Call it a tale of two cities.

Two brothers from Winnipeg meet up with fellow hip-hop lovers in Toronto, and out of that emerges the musical entity Grand Analog.

But if you ask frontman Garfield (Odario) Williams what Grand Analog is, he says it's not even a band.

"I'd call it a collective, because there's so many people involved," he says.

The band -- or collective, if you will -- has been active since 2006, but existed in Williams' head since the turn of the millennium, he says. Its style is a combination of hip-hop, dub, reggae, soul, rock and other influences.
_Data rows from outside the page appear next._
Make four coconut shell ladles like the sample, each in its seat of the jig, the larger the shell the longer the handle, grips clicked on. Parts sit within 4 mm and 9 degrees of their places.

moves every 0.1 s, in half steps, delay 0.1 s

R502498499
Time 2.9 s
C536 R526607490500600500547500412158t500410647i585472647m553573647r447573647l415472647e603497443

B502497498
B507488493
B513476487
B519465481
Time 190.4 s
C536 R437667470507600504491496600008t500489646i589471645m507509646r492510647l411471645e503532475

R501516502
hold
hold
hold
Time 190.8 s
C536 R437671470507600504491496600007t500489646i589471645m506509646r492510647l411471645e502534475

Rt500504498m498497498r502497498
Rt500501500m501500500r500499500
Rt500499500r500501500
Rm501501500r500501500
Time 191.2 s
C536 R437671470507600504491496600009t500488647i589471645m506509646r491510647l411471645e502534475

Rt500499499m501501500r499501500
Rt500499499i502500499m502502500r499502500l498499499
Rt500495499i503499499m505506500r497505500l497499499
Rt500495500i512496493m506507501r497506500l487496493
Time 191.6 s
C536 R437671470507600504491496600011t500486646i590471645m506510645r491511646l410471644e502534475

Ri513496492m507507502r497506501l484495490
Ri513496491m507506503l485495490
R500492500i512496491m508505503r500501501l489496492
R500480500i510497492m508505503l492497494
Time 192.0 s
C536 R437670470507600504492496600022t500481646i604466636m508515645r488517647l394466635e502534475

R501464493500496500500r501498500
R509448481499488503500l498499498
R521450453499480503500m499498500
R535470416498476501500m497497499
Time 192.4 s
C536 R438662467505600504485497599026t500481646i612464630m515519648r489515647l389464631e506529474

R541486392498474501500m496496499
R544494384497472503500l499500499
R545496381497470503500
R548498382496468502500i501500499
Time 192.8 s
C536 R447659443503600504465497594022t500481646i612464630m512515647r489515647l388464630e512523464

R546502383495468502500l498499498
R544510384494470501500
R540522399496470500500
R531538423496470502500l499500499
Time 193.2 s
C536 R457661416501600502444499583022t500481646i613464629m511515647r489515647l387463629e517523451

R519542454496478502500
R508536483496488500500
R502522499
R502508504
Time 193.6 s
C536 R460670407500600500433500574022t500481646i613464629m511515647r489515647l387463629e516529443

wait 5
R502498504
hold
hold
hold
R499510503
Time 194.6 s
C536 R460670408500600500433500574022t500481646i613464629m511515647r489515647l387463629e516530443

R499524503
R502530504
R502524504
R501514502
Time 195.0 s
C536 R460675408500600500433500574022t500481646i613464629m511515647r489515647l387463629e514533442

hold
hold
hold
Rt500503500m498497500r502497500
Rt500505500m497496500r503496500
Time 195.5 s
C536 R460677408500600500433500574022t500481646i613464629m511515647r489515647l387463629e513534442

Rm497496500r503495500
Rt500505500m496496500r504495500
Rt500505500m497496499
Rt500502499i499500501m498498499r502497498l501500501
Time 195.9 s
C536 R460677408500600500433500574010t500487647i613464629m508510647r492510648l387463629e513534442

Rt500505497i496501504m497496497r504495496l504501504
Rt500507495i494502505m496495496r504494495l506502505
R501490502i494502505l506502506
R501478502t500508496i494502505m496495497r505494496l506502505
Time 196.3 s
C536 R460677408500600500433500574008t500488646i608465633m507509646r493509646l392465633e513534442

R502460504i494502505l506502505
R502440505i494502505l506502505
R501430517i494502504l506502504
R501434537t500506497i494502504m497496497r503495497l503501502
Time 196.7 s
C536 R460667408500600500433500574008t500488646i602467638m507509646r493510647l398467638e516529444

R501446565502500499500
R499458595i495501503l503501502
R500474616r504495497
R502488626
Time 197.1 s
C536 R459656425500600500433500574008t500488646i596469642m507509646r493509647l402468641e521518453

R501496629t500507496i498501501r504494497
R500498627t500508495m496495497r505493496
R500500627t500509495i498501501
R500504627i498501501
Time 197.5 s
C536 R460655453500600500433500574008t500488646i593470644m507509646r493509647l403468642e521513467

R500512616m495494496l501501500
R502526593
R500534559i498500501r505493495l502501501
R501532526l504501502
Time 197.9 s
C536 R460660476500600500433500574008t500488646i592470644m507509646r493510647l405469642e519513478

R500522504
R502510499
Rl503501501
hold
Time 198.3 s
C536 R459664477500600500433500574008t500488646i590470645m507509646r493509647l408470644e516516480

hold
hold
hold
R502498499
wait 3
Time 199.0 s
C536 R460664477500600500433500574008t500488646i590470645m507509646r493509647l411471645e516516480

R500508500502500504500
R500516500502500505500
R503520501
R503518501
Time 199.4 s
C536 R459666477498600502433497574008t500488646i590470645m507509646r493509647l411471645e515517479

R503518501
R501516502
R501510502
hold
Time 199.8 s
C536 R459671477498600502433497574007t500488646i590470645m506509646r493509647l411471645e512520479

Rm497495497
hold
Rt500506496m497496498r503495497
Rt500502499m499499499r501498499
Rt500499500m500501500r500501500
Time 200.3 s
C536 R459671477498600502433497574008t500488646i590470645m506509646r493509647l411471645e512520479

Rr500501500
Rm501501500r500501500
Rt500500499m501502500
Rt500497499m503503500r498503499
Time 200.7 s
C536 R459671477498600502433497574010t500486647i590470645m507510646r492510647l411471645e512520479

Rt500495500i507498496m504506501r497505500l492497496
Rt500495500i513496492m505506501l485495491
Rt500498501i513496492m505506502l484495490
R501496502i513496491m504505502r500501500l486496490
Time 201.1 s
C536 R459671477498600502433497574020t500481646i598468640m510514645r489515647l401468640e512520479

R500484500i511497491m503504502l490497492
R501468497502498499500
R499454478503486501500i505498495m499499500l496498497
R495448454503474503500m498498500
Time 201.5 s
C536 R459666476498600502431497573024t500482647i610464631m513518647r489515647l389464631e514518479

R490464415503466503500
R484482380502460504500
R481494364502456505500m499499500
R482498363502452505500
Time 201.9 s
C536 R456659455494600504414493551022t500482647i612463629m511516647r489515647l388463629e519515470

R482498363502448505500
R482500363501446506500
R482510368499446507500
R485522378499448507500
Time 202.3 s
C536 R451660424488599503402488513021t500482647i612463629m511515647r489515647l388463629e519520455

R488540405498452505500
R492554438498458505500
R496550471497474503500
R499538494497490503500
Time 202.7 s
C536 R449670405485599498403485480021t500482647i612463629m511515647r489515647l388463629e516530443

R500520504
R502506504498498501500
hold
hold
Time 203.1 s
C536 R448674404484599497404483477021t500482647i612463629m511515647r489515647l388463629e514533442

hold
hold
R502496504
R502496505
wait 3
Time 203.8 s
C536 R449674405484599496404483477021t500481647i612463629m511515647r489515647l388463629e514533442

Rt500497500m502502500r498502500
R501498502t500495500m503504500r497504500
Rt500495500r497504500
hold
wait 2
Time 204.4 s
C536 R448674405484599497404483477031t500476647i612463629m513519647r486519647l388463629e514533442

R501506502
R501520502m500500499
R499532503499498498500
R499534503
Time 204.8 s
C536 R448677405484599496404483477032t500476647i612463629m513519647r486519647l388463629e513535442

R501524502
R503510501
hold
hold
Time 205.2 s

The sound is a direct result of growing up in Winnipeg where Williams and his brother Kevin (Ofield) Williams -- Grand Analog's DJ -- were exposed to a cross-section of genres by open-minded music fans, he says.

"I went to Kelvin High School, which had a lot of skaters and punk rock fans and I hung out with funk bands. Originally and early, I got that feel for a live band," says the vocalist, who cut his teeth as an MC in local hip-hop duo Mood Ruff.

"If I grew up in any major city, I would have probably just ended up hanging out with hip-hop kids and not really expanding my palate at all. I was very fortunate to grow up in Winnipeg, where dating a singer-songwriter girl that loves Bjrk isn't a crazy thing, it's a normal thing."

Some people have referred to the band's style as "genre-bending," but Williams doesn't buy into that description.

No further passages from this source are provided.